Vos réactions
Harper et ses manigances à l'américaine,
Le Partenariat Asie-Pacifique, une solution de rechange à Kyoto?
Certainement pas! Ce Partenariat n'est qu'une façon de se défiler en se donnant bonne conscience.
* Le Partenariat Asie-Pacifique ne fait qu'engager ses signataires à faire des efforts pour réduire les gaz à effet de serre.

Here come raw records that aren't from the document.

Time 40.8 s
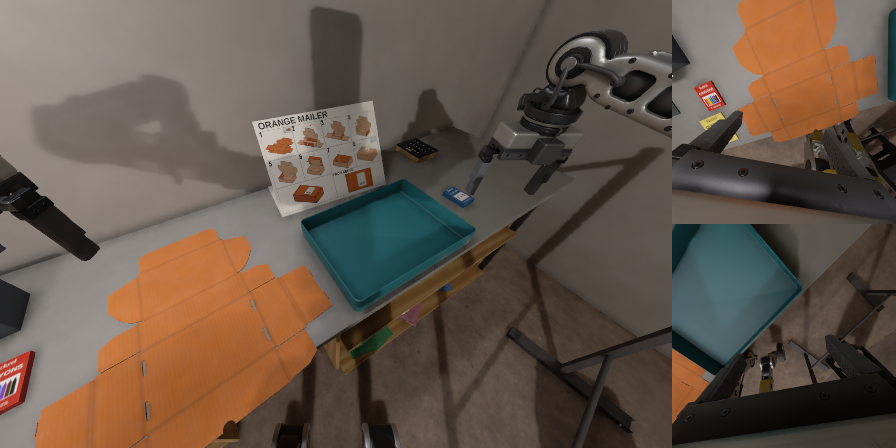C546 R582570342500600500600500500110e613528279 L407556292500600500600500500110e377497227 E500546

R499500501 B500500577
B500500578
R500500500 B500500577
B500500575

* Quels efforts? pour obtenir quels résultats? d'ici quand? on ne le sait pas. Ce Partenariat ne contient aucune cible ni aucun échéancier.
Les États-Unis, le Japon, l'Inde, la Chine, la Corée du Sud, et l'Australie ont signé ce Partenariat.
Aujourd'hui, sous prétexte de s'inspirer des Américains dans le domaine de l'environnement, le gouvernement Harper veut y adhérer. Désolé monsieur Harper, mais l'approche américaine n'a rien d'un modèle à suivre en matière de lutte aux changements climatiques.
La Partenariat Asie-Pacifique ne s'appuie que sur la technologie afin de lutter contre les changements climatiques. Il n'impose aucune contrainte de réductions des gaz à effet de serre et aucun échéancier précis. Par ailleurs, ses membres ne se rencontrent que très sporadiquement. Bref, ce comité n'est qu'une façade pour permettre à ses pays-membres de se justifier de poursuivre leurs émissions en repoussant le problème sur le dos des autres pays et sur celui des prochaines générations.
Le gouvernement Harper a toujours manifesté son hostilité à se conformer aux objectifs de Kyoto et c'est pourquoi nous avons exprimé à de nombreuses reprises, en comité parlementaire, notre immense préoccupation à la perspective de voir Stephen Harper se défiler de ses obligations pour joindre le groupe des adversaires de Kyoto. L'AP-6, ce n'est pas une porte de sortie acceptable. Stephen Harper nous montre encore une fois qu'il n'a que faire de la volonté des Québécoises et des Québécois, pour qui la lutte aux changements climatiques est un enjeu de premier plan », a poursuivi Bernard Bigras.